Walter Moberly’s The God of the Old Testament– Part Eighteen

Walter Moberly’s The God of the Old Testament– Part Eighteen February 23, 2021

Q. On p. 120 you raise one the endemic problems for Biblical interpretation for people of Christian faith— how literally should one take the text? How much imaginative flexibility should we exercise in the faithful interpretation of Scripture? One rule of thumb I always employ is begin with being aware of the kind or genre of literature one is interpreting. It’s one thing to interpret a psalm, like Ps. 82 which is indeed in poetic form. It’s quite another entirely to interpret for example, ‘thou shalt not commit adultery’, though I suppose one can still ask what counts as adultery. What further guidance can you give us on our journey to be both faithful to the original context and meaning of the text, and at the same time ask the broad questions of what notes or themes a text draws our attention that could be helpfully applied today?

A. A major part of the difficulty here is that we do not know the genre of the biblical literature in the way that we would like. No literary/rhetorical handbook from Hebrew antiquity has come down to us! That means we must infer the genre of the text through prolonged immersion in it, and careful consideration of what are the questions which can fruitfully be put to the text, and what are the questions to which the text remains opaque.

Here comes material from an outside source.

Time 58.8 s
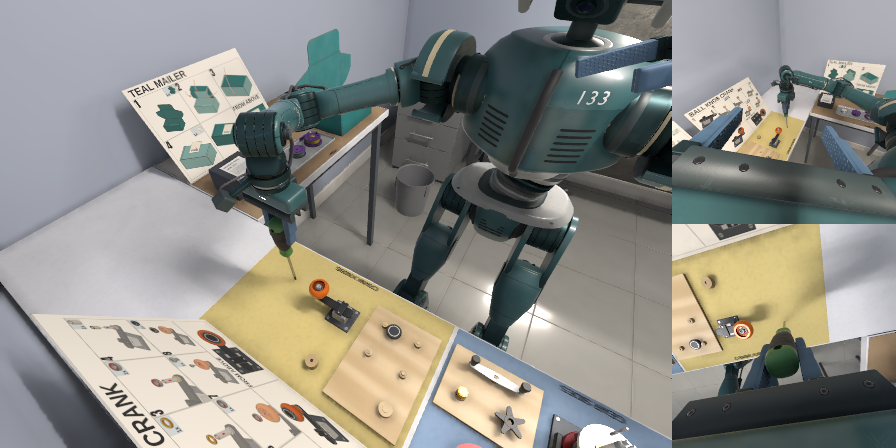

This is where it can also be helpful to be reasonably well read in other, non-biblical, literature from antiquity onwards, so that one gets some sense of the many and various ways in which literature seeks to depict reality.

Scholars can be most helpful to general Christian readers not by quickly opting for genre labels (“history”, “theology”, “legend”, “myth”, or whatever) whose sense is often wide-ranging and contestable, but rather by showing what are fruitful questions to put to the text. For example, in the Flood story the point of the dove with the olive leaf is clear – to show that regular conditions of life on earth are now resuming; and so the following week the dove does not need to return to the ark at all, as she can make a nest somewhere (Gen. 8:8-12). The story’s assumption is that when the flood waters recede, regular conditions of life straightforwardly resume. This is fully meaningful within the story. If we put the question “But what would an olive tree really be like after a year under the sea, and how soon, if at all, would it be able to sprout a leaf?” we are trying to fit the story into technically-oriented categories of “how things work”. But this only shows that the story is opaque to such a question. The question does not help our understanding of the point of the story (it can quickly take us away from it), though it does suggest that the non-fit of the story with certain categories of understanding is indicative of the genre of the story (as is, in a different way, the reporting of divine thoughts and soliloquies in Gen. 6:5-8, 8:21-22, which are intrinsically inaccessible to any human observer).